В ту же ночь она родила Иринкину мать…

… Потом и началось: я хожу – она меня в дом не пускает, я хожу – она не пускает. Филька Меньшиков своим гоготом съедает меня:

«Пропал ты, Анисим! У ней теперича семья прибавилась, одной мельницы мало – другую покупай. А там семья ишшо прибавиться – ить большевики у ней на хватере стоят. Вытряхнет она тебя с этими большевиками из последних штанов».

В ту пору много разных агитаторов за советскую власть приезжало. И все у Марьи останавливались да у Захарки. Днем на митингах они высказывались, с мужиками толковали о чем-то, а ночами их выстрелы из-за плетня подстерегали. Я знал, что это Филька охотится на них, да какое мне было тогда дело! К тому же думаю: а ну как, правда, с этими приезжими она… Одно слово – дурак был.

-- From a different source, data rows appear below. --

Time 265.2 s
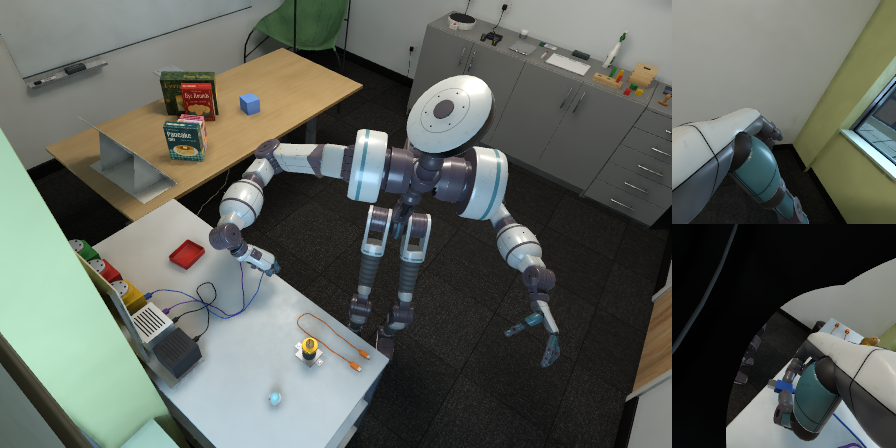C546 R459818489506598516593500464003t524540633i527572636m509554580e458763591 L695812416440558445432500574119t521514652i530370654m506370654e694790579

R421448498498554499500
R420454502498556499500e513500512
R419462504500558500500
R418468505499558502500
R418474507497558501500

В общем, совсем ополоумел я.

… Как-то очутился у ее избушки – она ребенка у окна кормит. Увидела она – окно захлопнула, дверь на задвижку. А возле сарайки приезжий один дрова колет. Сел я на чурку и молчу…

«Ну что? – спрашивает тот человек. – С характером баба?»

«Пусть, – говорю, – дочку хоть отдаст…»

Подсел он ко мне, закурил. Я спрашиваю:

«Вот ты умный, должно быть, человек, объясни. Ведь я мельницу отдаю ей, дом, скотину. Деньжонки кое какие есть, – все к ее ногам брошу. Чего ж она?»

Помолчал тот и отвечает:

«Видишь ли, в чем дело… Золотое сердце на серебро не купишь».

Встал я и зашагал прочь, как пьяный. Открылось мне. Ни раньше, ни после не видел я умнее человека. Ведь в десяти словах все объяснил. Воротился к нему и говорю:

«Не ходи сегодня вечером мимо церкви. Пристрелят».

… На улице занимался рассвет. Анисим поднялся, походил по комнате, вернулся на прежнее место и проговорил:

– Всего-то не расскажешь тебе, вот что жалко… В тот же день я напился, объявил всем, что сегодня же сожгу свою мельницу. Никто не поверил, понятное дело. А я поехал да поджег. Долго она горела, всю ночь лизали красные языки желтое небо. Филька взревел: «Свихнулся мужик! Этак он всех нас спалит!»